A coalition of citizens and environmental and community groups is seeking to overturn a decision to remove 10 acres from the Agricultural Land Reserve to pave the way for a proposed $35-million shopping mall on the airport side of Sidney’s Beacon Avenue.

The request for reconsideration was filed by North Saanich resident Springfield Harrison and supported by 10 organizations, including the Sierra Club B.C., Peninsula EcoVision, North Saanich Residents Association, Save North Saanich, North Saanich Community Voices, North Saanich Food for the Future Society, St. John’s United Church Council, Keep North Saanich Rural and the ALR Watch Farmland Protection Coalition. Environmentalist Vicky Husband and more than a dozen other citizens also support the request.

The Agricultural Land Commission’s decision on Jan. 11 not only undermines food security, but has the potential for a conflict of interest because commission chairman Frank Leonard also sits on the board of the Victoria Airport Authority, the coalition said.

Leonard said Thursday that it’s already been reported that he had declared a conflict and excused himself from deliberations last May, noting that this application was dealt with by the Vancouver Island Panel headed by vice- chairwoman Jennifer Dyson.

The environmental group noted the 10 acres was actively farmed through 2015, and is classified as Class 2 soil — bettered only by Class 1 — which the commission describes as “land with good agricultural capability … capable of producing a wide range of crops.”

They want the land to be used for agriculture, not 10 buildings as part of the proposed Gateway shopping centre that would include restaurants and the town’s fourth full-size grocery store.

“The reasons given for exclusion — proximity to aviation and industry — are simply not valid,” the group said in a statement. “The property has a history of crop production, while viable farming goes on near industrial activity all over the world. Hundreds of acres of hay have been harvested beside the runways for years.”

Group spokeswoman Bernadette Greene said at least seven removals from the agricultural land reserve were reinstated last year and members are hoping if this decision is overturned, the Gateway shopping centre will be reassessed. Agricultural Land Commission CEO Kim Grout said in an email Thursday that she hasn’t had a chance to review the materials that were submitted and did not have enough information to comment further.
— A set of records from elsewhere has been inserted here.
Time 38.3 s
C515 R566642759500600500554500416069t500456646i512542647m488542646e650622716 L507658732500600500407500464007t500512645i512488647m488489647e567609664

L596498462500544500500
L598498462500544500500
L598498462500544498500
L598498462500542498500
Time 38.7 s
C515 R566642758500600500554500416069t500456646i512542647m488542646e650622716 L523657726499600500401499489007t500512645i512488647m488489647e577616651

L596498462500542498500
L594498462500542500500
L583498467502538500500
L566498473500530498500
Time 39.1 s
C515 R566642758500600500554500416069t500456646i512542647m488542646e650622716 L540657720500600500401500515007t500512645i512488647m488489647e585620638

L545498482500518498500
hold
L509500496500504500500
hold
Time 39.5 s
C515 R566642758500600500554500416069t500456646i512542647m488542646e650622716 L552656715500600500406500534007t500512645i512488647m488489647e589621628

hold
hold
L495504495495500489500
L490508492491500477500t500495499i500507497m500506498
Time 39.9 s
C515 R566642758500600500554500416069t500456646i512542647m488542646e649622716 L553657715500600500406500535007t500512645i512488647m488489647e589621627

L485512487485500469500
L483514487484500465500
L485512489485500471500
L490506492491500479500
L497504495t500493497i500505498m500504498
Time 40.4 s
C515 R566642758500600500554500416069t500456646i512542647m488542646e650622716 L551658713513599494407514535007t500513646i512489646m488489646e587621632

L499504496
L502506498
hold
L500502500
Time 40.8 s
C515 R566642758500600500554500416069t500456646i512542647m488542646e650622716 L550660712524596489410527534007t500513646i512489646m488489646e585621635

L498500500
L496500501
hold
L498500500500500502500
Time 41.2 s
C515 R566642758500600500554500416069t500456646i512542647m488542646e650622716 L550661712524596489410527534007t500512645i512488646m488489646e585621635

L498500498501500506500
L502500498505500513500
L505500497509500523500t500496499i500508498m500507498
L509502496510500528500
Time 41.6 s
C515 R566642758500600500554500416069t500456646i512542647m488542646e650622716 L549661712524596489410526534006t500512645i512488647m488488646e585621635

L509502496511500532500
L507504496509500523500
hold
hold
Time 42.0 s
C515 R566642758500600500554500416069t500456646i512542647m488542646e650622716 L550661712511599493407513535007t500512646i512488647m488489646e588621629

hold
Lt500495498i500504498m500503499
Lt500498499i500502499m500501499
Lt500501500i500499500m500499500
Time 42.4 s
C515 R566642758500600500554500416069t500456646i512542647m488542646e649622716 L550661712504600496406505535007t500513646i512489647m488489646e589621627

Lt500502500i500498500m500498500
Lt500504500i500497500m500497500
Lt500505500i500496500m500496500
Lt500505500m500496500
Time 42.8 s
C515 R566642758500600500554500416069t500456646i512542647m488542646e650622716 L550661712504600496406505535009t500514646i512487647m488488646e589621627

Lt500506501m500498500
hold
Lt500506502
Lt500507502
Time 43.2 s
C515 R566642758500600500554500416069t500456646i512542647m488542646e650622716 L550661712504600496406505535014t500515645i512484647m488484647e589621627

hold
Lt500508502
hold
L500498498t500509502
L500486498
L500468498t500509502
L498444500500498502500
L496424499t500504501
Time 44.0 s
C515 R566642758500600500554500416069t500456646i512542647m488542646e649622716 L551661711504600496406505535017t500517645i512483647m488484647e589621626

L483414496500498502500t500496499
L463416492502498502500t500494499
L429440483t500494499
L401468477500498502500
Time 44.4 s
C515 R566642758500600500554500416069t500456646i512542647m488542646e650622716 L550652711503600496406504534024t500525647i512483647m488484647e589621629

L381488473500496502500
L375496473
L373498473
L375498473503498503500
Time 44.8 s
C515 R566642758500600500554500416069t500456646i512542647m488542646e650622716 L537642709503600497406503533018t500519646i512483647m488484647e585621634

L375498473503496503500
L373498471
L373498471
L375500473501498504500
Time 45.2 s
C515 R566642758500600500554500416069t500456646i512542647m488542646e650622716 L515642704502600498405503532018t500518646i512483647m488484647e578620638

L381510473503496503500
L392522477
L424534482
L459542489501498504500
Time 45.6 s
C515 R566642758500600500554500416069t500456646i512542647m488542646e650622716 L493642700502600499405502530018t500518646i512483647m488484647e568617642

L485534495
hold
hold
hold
Greene said the application came together in the past couple of weeks, prompted by the issue of food security. Harrison has an office near airport lands, but the issue of producing food on farmland is “bigger than just one person,” she said.

“One has to wonder what the Airport Authority is doing in the first place, using federally owned farmland to compete with shopping in downtown Sidney,” Harrison said in a statement, adding there are many empty Sidney stores.

The airport has more than 300 acres of land not in the ALR available for farming and nearly 300 more acres in the ALR, of which a significant portion is farmed or naturally treed, said airport authority vice-president of operations James Bogusz. “This particular property that has been excluded is but a tiny portion of the available farm land at the airport and is located between industrial land, residential land, runway and a highway,” Bogusz said.

The authority went through the ALR exclusion process as “a good corporate citizen,” even though there was no obligation to do so, Bogusz said. He noted that the town of Sidney unanimously supported the decision to take the land out of the ALR and will make the decision on whether Gateway goes ahead via rezoning and amendment of the official community plan.

Developer Omicron has stated that the plan is to lease the site for 62 years for a mall anchored by a grocery store of between 30,000 and 50,000 square feet along with a major appliance and electronics store and other shops and professional services, with construction to start late this year.

Vice-president Peter Laughlin has said Omicron expects Gateway would complement Sidney stores by bringing sales to Sidney that currently go to downtown Victoria, Colwood and Langford.